Chen et al. engineered living “therapeutic tumor cells” (ThTCs) secreting IFNβ and GM-CSF and deficient in Ifnar1 (preventing self-toxicity from IFNβ), with an externally-triggered safety kill switch. Intracranial ThTCs protected against the parental tumor line, dependent on T cells. Implanted into a tumor resection site, ThTCs increased apoptosis, immune infiltration, and IFN signaling, downregulated cancer-associated fibroblast marker PDGFRB, and prevented tumor relapse relative to controls. ThTCs generated from LLC tumors and human GBM lines effectively prevented LLC metastases and post-resection recurrence in humanized BLT mice bearing GBM tumors, respectively.

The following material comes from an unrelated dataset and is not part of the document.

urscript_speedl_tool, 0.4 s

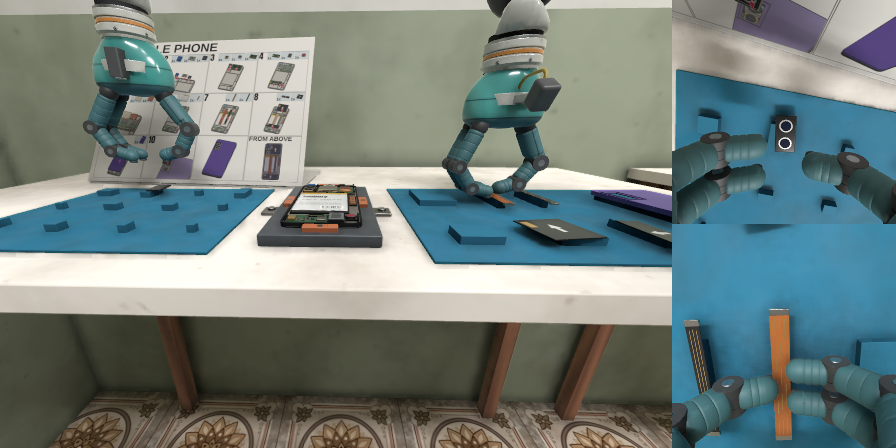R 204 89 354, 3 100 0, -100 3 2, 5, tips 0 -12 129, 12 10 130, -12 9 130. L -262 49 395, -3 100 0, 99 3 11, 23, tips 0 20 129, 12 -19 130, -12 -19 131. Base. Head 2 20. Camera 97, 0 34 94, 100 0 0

Contributed by Alex Najibi
ABSTRACT: The administration of inactivated tumor cells is known to induce a potent antitumor immune response; however, the efficacy of such an approach is limited by its inability to kill tumor cells before inducing the immune responses. Unlike inactivated tumor cells, living tumor cells have the ability to track and target tumors. Here, we developed a bifunctional whole cancer cell-based therapeutic with direct tumor killing and immunostimulatory roles. We repurposed the tumor cells from interferon-β (IFN-β) sensitive to resistant using CRISPR-Cas9 by knocking out the IFN-β-specific receptor and subsequently engineered them to release immunomodulatory agents IFN-β and granulocyte-macrophage colony-stimulating factor. These engineered therapeutic tumor cells (ThTCs) eliminated established glioblastoma tumors in mice by inducing caspase-mediated cancer cell apoptosis, down-regulating cancer-associated fibroblast-expressed platelet-derived growth factor receptor β, and activating antitumor immune cell trafficking and antigen-specific T cell activation signaling. This mechanism-based efficacy of ThTCs translated into a survival benefit and long-term immunity in primary, recurrent, and metastatic cancer models in immunocompetent and humanized mice. The incorporation of a double kill-switch comprising herpes simplex virus-1 thymidine kinase and rapamycin-activated caspase 9 in ThTCs ensured the safety of our approach. Arming naturally neoantigen-rich tumor cells with bifunctional therapeutics represents a promising cell-based immunotherapy for solid tumors and establishes a road map toward clinical translation.